Zhanpeng Huang, Jiekang Wu
IEEE/ACM Trans Comput Biol Bioinform. 2022 Nov-Dec;19(6):3213-3223. doi: 10.1109/TCBB.2021.3122917. Epub 2022 Dec 8.
Multiomics data clustering is one of the major challenges in the field of precision medicine. Integration of multiomics data for cancer subtyping can improve the understanding on cancer and reveal systems-level insights. How to integrate multiomics data for accurate cancer subtyping is an interesting and challenging research problem. To capture the global and the local structure of omics data, a novel framework for integrating multiomics data is proposed for cancer subtyping. Multiview clustering with low-rank and sparsity constraints (MVCLRS) can measure the local similarities of samples in each omics data and obtain global consensus structures by integrating the multiomics data. The main insight provided by MVCLRS is that low-rank sparse subspace clustering for the construction of an affinity matrix can best capture the local similarities in omics data. Extensive testing is conducted on 10 real world cancer datasets with multiomics from The Cancer Genome Atlas. Compared with 10 state-of-the-art multiomics clustering algorithms, the MVCLRS performs better in the 10 cancer datasets by providing its clustering results with at least one enriched clinical label in nine of ten cancer subtypes, the most of any method.

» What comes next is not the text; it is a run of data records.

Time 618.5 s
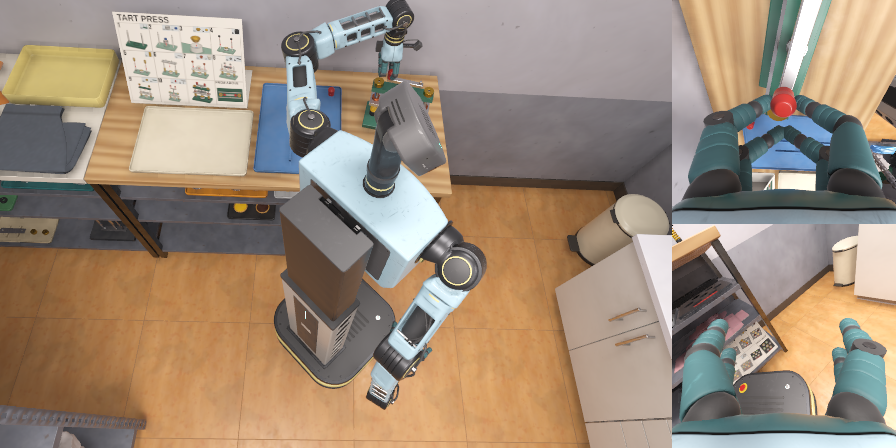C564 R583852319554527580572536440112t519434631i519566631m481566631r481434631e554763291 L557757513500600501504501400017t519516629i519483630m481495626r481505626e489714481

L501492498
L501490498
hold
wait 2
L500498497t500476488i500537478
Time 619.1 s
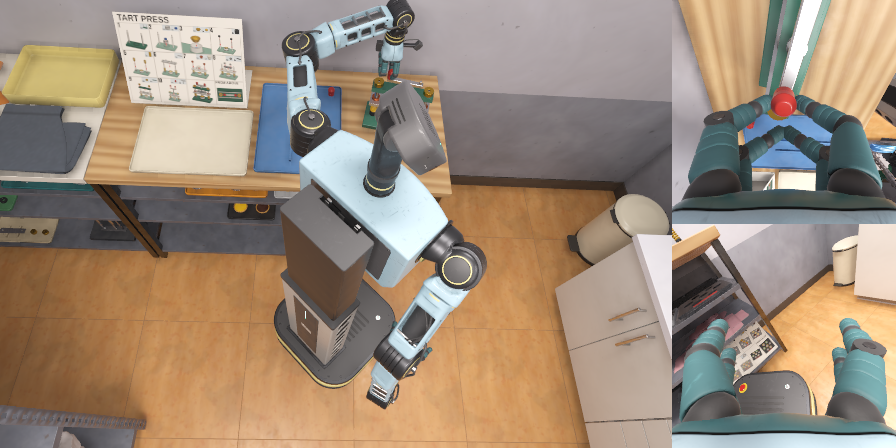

多组学数据聚类是精准医学领域的主要挑战之一。整合多组学数据进行癌症亚型分类可以增进对癌症的理解,并揭示系统层面的见解。如何整合多组学数据以实现准确的癌症亚型分类是一个有趣且具有挑战性的研究问题。为了捕捉组学数据的全局和局部结构,提出了一种用于癌症亚型分类的整合多组学数据的新颖框架。具有低秩和稀疏约束的多视图聚类(MVCLRS)可以测量每个组学数据中样本的局部相似性,并通过整合多组学数据获得全局共识结构。MVCLRS提供的主要见解是,用于构建亲和矩阵的低秩稀疏子空间聚类能够最好地捕捉组学数据中的局部相似性。使用来自癌症基因组图谱的多组学数据在10个真实世界癌症数据集上进行了广泛测试。与10种先进的多组学聚类算法相比,MVCLRS在10个癌症数据集中表现更好,在10种癌症亚型中的9种中,其聚类结果至少有一个富集的临床标签,这是所有方法中最多的。